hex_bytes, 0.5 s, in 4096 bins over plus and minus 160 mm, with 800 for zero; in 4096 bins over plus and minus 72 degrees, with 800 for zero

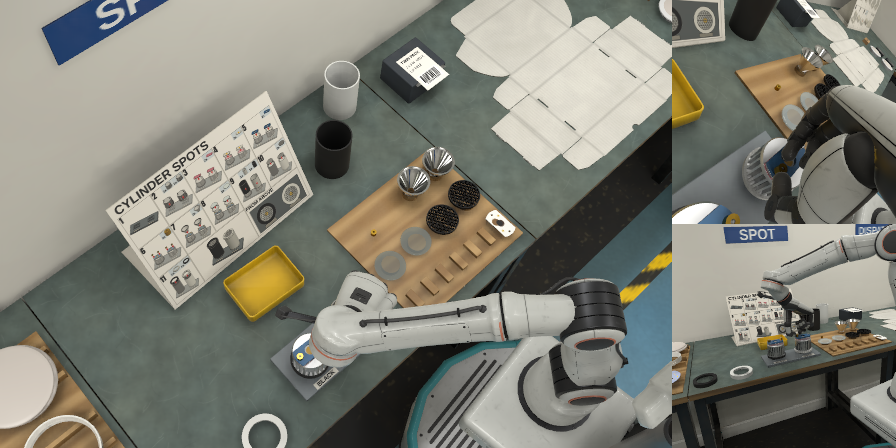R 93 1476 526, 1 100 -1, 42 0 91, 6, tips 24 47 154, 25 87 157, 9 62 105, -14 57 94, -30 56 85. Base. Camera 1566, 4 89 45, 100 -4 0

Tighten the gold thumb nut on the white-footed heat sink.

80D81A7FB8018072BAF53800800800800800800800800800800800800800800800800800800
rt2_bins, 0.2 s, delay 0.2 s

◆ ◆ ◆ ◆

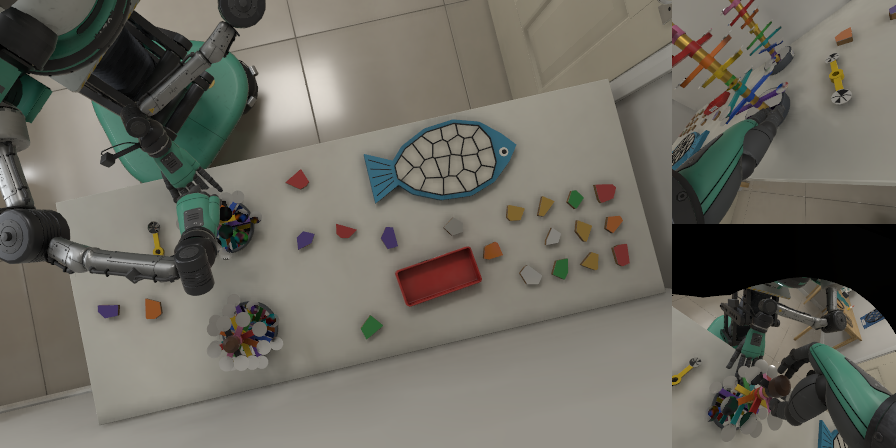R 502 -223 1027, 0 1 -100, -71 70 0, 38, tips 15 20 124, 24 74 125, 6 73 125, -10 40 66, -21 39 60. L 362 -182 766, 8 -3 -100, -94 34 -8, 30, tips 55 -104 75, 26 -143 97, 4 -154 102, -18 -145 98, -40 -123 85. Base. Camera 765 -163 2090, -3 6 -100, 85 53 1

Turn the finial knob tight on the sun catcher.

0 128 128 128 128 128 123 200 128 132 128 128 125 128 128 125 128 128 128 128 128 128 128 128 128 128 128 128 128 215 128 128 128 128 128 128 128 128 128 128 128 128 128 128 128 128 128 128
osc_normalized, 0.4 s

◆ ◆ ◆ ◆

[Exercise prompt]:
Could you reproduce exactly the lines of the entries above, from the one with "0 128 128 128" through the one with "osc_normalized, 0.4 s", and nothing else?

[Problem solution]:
0 128 128 128 128 128 123 200 128 132 128 128 125 128 128 125 128 128 128 128 128 128 128 128 128 128 128 128 128 215 128 128 128 128 128 128 128 128 128 128 128 128 128 128 128 128 128 128
osc_normalized, 0.4 s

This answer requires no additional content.